The same logic that holds for the Florence HOHO applies here: the historic core is too dense for a bus to add value, the periphery is where buses earn their fare. Barcelona’s HOHO works because the city is bigger; Seville’s doesn’t, for the same reason.

A word on the architectural fight
The Setas controversy is sometimes framed as locals versus the architect, or tradition versus modernism. It was actually messier. The most vocal critics in Seville were academics and historians who’d argued for years that the Roman ruins below should determine what gets built above. The most vocal supporters included the Roman archaeologists who’d worked on the Antiquarium, who genuinely wanted a permanent building on top to preserve the site. Mayer’s design lost in the European architecture press but won, eventually, in the city.
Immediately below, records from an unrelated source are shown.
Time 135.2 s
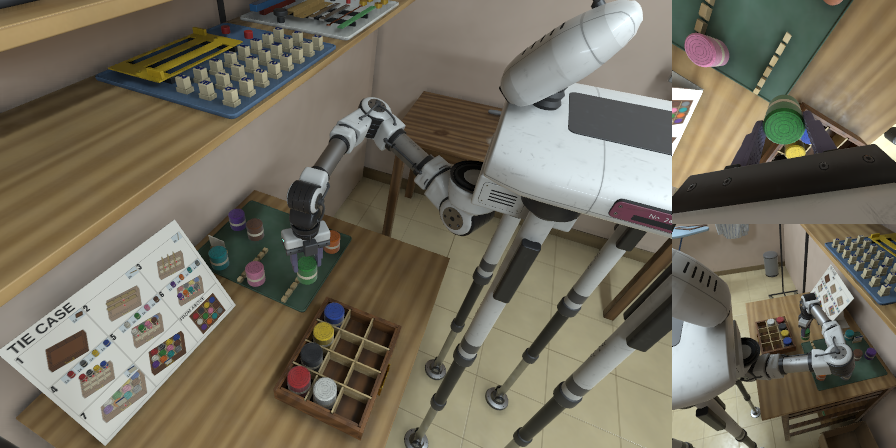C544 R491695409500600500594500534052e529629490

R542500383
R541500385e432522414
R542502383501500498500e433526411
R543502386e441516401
The reframe is uncomfortable. Most contemporary architecture inserted into historic centres ages badly. Sevillanos still hate the 1960s ICOM tower a few blocks south. They’ve stopped hating Las Setas. The difference might be the timber. Wood ages into a city the way concrete and steel never quite do. The parasols are darkening, weathering, taking on patina, doing what wooden boats do at the dock. Twenty years from now they’ll look more, not less, like they belong.

What to do next
Setas is a strong second-day Seville move. After the headline sights (Cathedral, Alcázar, Santa Cruz), Las Setas is the structure that pulls the city forward in time. Pair it with Casa de Pilatos for the architectural conversation across centuries, or with a flamenco show at the tablao directly underneath. If you’ve got the appetite for a day trip, Córdoba’s Mosque-Cathedral is 45 minutes by AVE; Granada’s Alhambra works as a 2-hour drive or a slower train. And if Mayer’s contemporary intervention left you wanting more 21st-century art, the Reina Sofía in Madrid is the country’s cleanest counterpoint to all the medieval cathedrals you’ll see in Andalucía.